Bank of England Governor Mervyn King.

The pound pared its decline against the dollar after the minutes and the gross-domestic-product data. It traded at $1.5574 as of 9:58 a.m. in London, down 0.3 percent from yesterday. The yield on the two-year government bond was little changed at 0.44 percent.

Considerable Risks

Officials noted “uncertainties” related to the euro-area debt crisis, the pace of the U.K. recovery in the second half of 2012 and the outlook for inflation.

“There remained considerable risks to the downside from the global economy,” the Monetary Policy Committee said in the minutes. Still, “the committee agreed that there had been some positive developments over the month that had moderated some of the more serious near-term downside risks.”

The Bank of England noted the impact of the European Central Bank’s three-year loans in December, which it said had eased the “immediate risk of a more severe dislocation in the euro area arising from banking-sector difficulties.” Nevertheless, in the U.K. there was “little to alter the view that output was likely to be broadly flat” in the fourth quarter of 2011 and first quarter of 2012.

The MPC also said there had been a “sequence of slightly stronger data from the rest of the world, including the U.S.”

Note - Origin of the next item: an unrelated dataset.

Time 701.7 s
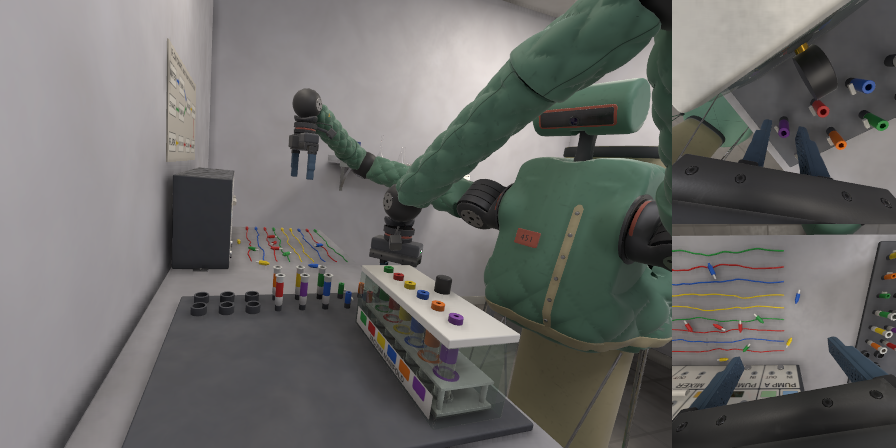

The Federal Open Market Committee concludes a two-day policy meeting today and will release a statement at 12:30 p.m. in Washington. The central bank will also publish forecasts from FOMC participants for the main interest rate, and Chairman Ben Bernanke plans to hold a press conference at 2:15 p.m.

Inflation Cooling

King said in a speech yesterday that with inflation easing and wage growth “subdued,” there is “scope for interest rates to remain low, and, if necessary, for further asset purchases, to prevent inflation falling below the 2 percent target.”

U.K. consumer-price growth slowed to 4.2 percent last month and the MPC forecasts that it will cool “sharply” in the coming months. The longer-term outlook for price growth is more uncertain, it said.

Some policy makers said the risks to inflation were “more finely balanced and it was less clear that inflation would fall below” the goal in the medium term. The central bank noted upside inflation risks from tensions in the Middle East, which may stoke commodity prices, as well as companies seeking to increase margins.